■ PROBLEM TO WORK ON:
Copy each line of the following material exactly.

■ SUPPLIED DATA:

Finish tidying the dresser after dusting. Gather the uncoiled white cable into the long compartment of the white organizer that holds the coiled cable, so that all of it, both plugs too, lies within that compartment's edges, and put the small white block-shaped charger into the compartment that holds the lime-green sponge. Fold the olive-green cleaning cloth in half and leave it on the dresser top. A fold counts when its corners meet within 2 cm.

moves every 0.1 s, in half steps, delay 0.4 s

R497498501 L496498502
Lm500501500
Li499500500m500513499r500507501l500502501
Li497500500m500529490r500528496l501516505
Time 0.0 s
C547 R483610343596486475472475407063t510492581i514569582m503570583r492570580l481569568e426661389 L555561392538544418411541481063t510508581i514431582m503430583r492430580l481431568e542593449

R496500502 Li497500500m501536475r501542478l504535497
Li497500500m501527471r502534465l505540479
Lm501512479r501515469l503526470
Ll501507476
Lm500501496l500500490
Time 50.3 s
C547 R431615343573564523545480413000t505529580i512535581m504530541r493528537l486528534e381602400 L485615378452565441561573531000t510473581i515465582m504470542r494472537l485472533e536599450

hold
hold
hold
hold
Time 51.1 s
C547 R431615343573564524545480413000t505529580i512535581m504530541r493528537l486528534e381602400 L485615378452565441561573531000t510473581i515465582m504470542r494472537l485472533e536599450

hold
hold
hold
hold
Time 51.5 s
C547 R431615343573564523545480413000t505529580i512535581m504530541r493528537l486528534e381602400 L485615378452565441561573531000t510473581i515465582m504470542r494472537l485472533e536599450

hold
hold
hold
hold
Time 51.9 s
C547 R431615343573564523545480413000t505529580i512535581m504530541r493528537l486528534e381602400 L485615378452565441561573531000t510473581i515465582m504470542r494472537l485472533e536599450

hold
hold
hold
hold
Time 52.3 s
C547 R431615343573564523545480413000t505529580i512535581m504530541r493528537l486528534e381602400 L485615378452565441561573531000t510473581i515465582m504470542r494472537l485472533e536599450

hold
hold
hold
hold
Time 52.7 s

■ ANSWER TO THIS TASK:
Finish tidying the dresser after dusting. Gather the uncoiled white cable into the long compartment of the white organizer that holds the coiled cable, so that all of it, both plugs too, lies within that compartment's edges, and put the small white block-shaped charger into the compartment that holds the lime-green sponge. Fold the olive-green cleaning cloth in half and leave it on the dresser top. A fold counts when its corners meet within 2 cm.

moves every 0.1 s, in half steps, delay 0.4 s

R497498501 L496498502
Lm500501500
Li499500500m500513499r500507501l500502501
Li497500500m500529490r500528496l501516505
Time 0.0 s
C547 R483610343596486475472475407063t510492581i514569582m503570583r492570580l481569568e426661389 L555561392538544418411541481063t510508581i514431582m503430583r492430580l481431568e542593449

R496500502 Li497500500m501536475r501542478l504535497
Li497500500m501527471r502534465l505540479
Lm501512479r501515469l503526470
Ll501507476
Lm500501496l500500490
Time 50.3 s
C547 R431615343573564523545480413000t505529580i512535581m504530541r493528537l486528534e381602400 L485615378452565441561573531000t510473581i515465582m504470542r494472537l485472533e536599450

hold
hold
hold
hold
Time 51.1 s
C547 R431615343573564524545480413000t505529580i512535581m504530541r493528537l486528534e381602400 L485615378452565441561573531000t510473581i515465582m504470542r494472537l485472533e536599450

hold
hold
hold
hold
Time 51.5 s
C547 R431615343573564523545480413000t505529580i512535581m504530541r493528537l486528534e381602400 L485615378452565441561573531000t510473581i515465582m504470542r494472537l485472533e536599450

hold
hold
hold
hold
Time 51.9 s
C547 R431615343573564523545480413000t505529580i512535581m504530541r493528537l486528534e381602400 L485615378452565441561573531000t510473581i515465582m504470542r494472537l485472533e536599450

hold
hold
hold
hold
Time 52.3 s
C547 R431615343573564523545480413000t505529580i512535581m504530541r493528537l486528534e381602400 L485615378452565441561573531000t510473581i515465582m504470542r494472537l485472533e536599450

hold
hold
hold
hold
Time 52.7 s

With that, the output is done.